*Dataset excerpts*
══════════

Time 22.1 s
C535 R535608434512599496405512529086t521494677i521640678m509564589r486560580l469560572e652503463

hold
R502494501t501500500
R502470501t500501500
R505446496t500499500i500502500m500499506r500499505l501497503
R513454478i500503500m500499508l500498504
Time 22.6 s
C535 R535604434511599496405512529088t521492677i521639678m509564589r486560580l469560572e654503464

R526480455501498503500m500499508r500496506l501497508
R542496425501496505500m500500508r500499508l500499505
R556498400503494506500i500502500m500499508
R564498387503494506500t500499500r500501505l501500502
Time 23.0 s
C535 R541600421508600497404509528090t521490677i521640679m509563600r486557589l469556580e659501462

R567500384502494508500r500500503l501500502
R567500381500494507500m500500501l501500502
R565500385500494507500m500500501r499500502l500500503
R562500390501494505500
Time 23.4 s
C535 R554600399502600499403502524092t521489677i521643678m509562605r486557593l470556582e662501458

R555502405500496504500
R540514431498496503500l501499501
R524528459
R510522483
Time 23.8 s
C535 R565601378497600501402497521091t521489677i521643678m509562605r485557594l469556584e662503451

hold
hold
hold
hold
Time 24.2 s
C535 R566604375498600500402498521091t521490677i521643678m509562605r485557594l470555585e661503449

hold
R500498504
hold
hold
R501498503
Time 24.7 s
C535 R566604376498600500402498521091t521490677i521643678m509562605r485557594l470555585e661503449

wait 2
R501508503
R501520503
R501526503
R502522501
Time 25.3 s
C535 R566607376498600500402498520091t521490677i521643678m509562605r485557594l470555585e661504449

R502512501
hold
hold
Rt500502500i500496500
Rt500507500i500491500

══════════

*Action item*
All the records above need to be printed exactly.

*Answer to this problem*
Time 22.1 s
C535 R535608434512599496405512529086t521494677i521640678m509564589r486560580l469560572e652503463

hold
R502494501t501500500
R502470501t500501500
R505446496t500499500i500502500m500499506r500499505l501497503
R513454478i500503500m500499508l500498504
Time 22.6 s
C535 R535604434511599496405512529088t521492677i521639678m509564589r486560580l469560572e654503464

R526480455501498503500m500499508r500496506l501497508
R542496425501496505500m500500508r500499508l500499505
R556498400503494506500i500502500m500499508
R564498387503494506500t500499500r500501505l501500502
Time 23.0 s
C535 R541600421508600497404509528090t521490677i521640679m509563600r486557589l469556580e659501462

R567500384502494508500r500500503l501500502
R567500381500494507500m500500501l501500502
R565500385500494507500m500500501r499500502l500500503
R562500390501494505500
Time 23.4 s
C535 R554600399502600499403502524092t521489677i521643678m509562605r486557593l470556582e662501458

R555502405500496504500
R540514431498496503500l501499501
R524528459
R510522483
Time 23.8 s
C535 R565601378497600501402497521091t521489677i521643678m509562605r485557594l469556584e662503451

hold
hold
hold
hold
Time 24.2 s
C535 R566604375498600500402498521091t521490677i521643678m509562605r485557594l470555585e661503449

hold
R500498504
hold
hold
R501498503
Time 24.7 s
C535 R566604376498600500402498521091t521490677i521643678m509562605r485557594l470555585e661503449

wait 2
R501508503
R501520503
R501526503
R502522501
Time 25.3 s
C535 R566607376498600500402498520091t521490677i521643678m509562605r485557594l470555585e661504449

R502512501
hold
hold
Rt500502500i500496500
Rt500507500i500491500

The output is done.